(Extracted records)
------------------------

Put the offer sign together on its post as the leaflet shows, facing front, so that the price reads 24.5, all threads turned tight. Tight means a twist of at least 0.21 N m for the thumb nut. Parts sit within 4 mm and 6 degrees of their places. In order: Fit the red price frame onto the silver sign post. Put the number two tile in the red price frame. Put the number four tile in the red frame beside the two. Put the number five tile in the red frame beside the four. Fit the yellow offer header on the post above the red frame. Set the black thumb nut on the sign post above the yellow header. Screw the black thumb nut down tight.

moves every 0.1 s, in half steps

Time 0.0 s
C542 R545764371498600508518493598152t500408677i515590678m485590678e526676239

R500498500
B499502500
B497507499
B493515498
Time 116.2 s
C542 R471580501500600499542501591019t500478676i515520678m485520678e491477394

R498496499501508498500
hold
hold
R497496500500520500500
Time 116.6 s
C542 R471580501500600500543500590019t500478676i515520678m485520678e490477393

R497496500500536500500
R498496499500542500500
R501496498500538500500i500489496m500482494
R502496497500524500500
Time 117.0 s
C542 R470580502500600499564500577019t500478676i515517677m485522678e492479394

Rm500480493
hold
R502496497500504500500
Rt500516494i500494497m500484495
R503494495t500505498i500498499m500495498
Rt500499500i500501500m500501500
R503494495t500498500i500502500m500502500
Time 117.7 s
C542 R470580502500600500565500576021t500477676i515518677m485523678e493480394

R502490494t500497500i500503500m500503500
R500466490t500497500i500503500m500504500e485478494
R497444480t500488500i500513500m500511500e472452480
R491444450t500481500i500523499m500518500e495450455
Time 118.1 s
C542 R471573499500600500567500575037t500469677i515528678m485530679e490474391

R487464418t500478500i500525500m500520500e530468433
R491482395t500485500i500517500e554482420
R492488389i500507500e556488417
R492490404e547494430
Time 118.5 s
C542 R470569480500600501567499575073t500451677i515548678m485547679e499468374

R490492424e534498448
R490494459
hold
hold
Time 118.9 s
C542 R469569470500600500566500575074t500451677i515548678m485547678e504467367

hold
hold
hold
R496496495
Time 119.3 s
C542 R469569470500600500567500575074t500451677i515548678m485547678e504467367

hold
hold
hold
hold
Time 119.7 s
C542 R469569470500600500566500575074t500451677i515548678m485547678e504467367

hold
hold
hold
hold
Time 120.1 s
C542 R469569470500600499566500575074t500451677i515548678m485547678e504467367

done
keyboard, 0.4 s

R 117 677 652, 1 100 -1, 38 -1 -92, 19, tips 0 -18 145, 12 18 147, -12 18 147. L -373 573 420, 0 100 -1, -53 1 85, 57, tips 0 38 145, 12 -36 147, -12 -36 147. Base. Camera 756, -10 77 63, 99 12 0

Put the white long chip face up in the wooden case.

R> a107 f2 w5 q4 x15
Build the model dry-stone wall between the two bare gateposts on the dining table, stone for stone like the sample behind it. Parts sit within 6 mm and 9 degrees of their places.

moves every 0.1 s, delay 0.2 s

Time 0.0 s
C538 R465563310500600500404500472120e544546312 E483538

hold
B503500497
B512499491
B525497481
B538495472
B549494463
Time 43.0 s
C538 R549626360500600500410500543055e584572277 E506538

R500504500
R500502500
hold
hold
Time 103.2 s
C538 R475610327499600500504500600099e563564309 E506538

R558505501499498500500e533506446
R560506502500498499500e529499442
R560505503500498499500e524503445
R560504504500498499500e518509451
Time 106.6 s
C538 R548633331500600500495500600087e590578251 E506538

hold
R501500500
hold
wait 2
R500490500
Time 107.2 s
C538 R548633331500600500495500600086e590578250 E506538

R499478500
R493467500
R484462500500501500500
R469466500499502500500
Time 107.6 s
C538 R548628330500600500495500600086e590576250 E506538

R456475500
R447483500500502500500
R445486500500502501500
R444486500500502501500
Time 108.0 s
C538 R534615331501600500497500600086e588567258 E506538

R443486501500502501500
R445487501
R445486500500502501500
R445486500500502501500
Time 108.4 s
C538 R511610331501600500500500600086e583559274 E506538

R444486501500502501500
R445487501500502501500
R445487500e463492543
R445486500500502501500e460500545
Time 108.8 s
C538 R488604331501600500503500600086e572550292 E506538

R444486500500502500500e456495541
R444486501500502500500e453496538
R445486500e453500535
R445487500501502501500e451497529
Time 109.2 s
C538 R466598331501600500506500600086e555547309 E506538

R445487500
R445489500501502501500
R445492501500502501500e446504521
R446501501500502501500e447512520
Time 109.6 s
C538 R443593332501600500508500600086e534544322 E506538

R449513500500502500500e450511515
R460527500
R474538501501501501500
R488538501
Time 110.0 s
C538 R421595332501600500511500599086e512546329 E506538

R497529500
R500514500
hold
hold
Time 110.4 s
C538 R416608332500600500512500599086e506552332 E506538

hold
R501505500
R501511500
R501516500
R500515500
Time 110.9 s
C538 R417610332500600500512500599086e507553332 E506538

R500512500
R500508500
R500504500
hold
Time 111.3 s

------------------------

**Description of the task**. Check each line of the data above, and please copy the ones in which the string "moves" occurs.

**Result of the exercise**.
moves every 0.1 s, in half steps
moves every 0.1 s, delay 0.2 s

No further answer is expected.